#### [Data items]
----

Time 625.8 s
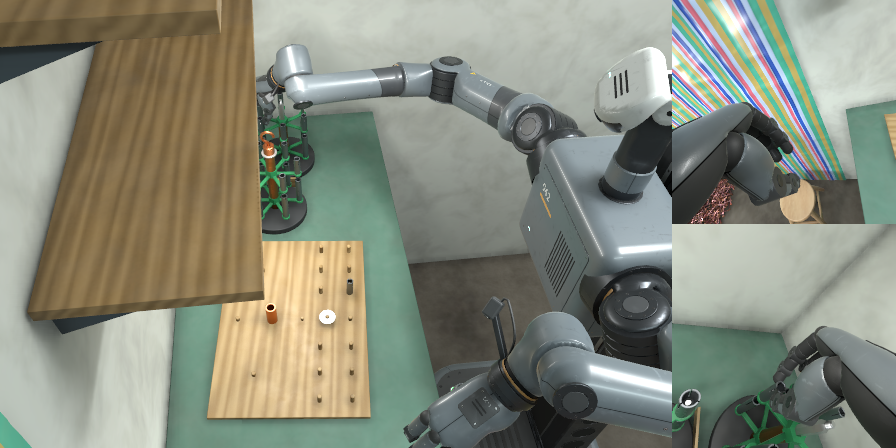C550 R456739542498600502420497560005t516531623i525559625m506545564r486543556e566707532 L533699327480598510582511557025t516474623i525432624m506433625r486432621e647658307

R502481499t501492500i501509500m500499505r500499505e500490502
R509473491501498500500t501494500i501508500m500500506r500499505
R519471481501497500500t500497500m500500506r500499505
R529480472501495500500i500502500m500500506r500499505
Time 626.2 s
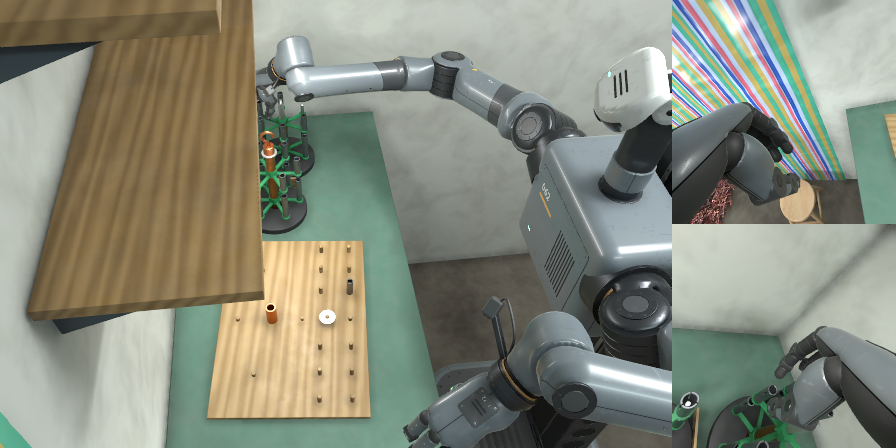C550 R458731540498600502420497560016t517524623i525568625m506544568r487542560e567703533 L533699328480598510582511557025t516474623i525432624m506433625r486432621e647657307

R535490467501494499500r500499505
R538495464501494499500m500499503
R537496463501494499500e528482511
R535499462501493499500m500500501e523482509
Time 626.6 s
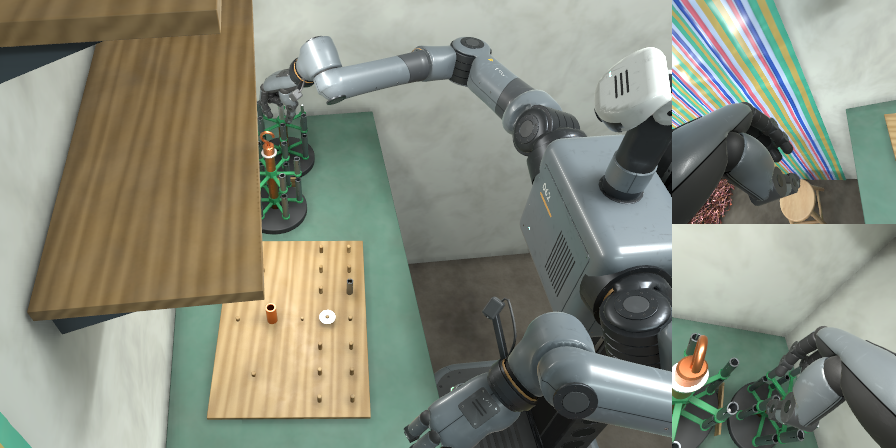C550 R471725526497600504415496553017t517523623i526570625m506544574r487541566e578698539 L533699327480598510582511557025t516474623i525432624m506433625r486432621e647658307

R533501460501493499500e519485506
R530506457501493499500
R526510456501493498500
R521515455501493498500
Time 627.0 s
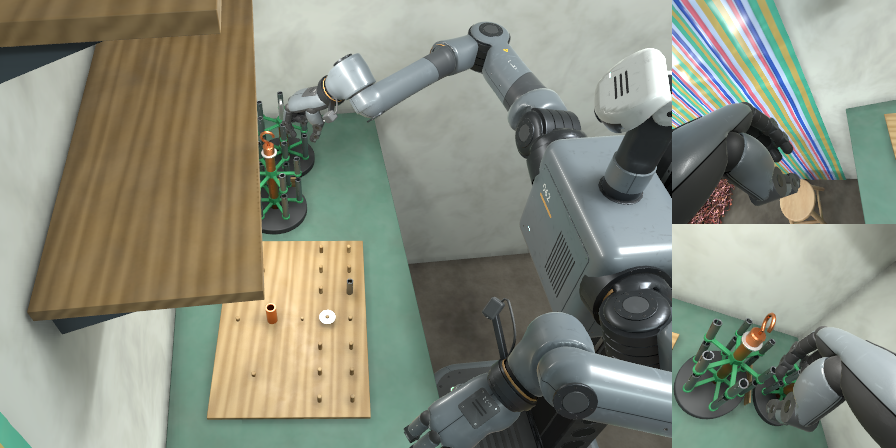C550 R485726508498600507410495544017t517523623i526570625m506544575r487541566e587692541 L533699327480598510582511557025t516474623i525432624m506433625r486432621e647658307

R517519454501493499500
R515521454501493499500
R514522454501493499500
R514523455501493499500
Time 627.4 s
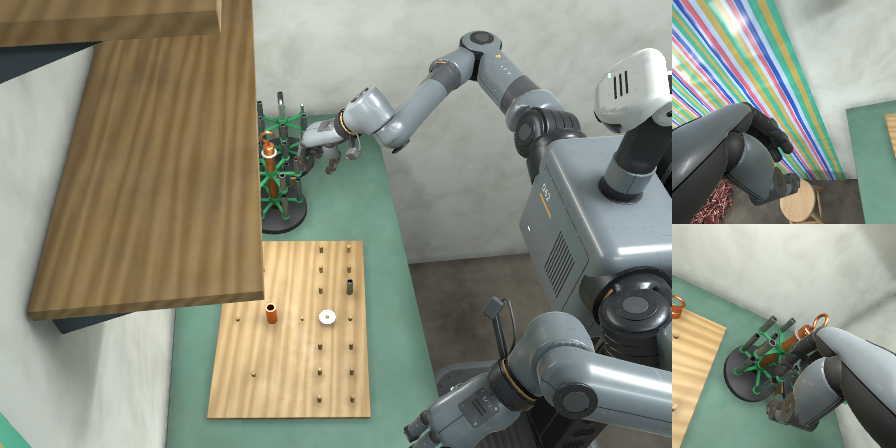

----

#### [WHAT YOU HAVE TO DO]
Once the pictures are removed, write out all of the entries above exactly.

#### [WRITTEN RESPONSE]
Time 625.8 s
C550 R456739542498600502420497560005t516531623i525559625m506545564r486543556e566707532 L533699327480598510582511557025t516474623i525432624m506433625r486432621e647658307

R502481499t501492500i501509500m500499505r500499505e500490502
R509473491501498500500t501494500i501508500m500500506r500499505
R519471481501497500500t500497500m500500506r500499505
R529480472501495500500i500502500m500500506r500499505
Time 626.2 s
C550 R458731540498600502420497560016t517524623i525568625m506544568r487542560e567703533 L533699328480598510582511557025t516474623i525432624m506433625r486432621e647657307

R535490467501494499500r500499505
R538495464501494499500m500499503
R537496463501494499500e528482511
R535499462501493499500m500500501e523482509
Time 626.6 s
C550 R471725526497600504415496553017t517523623i526570625m506544574r487541566e578698539 L533699327480598510582511557025t516474623i525432624m506433625r486432621e647658307

R533501460501493499500e519485506
R530506457501493499500
R526510456501493498500
R521515455501493498500
Time 627.0 s
C550 R485726508498600507410495544017t517523623i526570625m506544575r487541566e587692541 L533699327480598510582511557025t516474623i525432624m506433625r486432621e647658307

R517519454501493499500
R515521454501493499500
R514522454501493499500
R514523455501493499500
Time 627.4 s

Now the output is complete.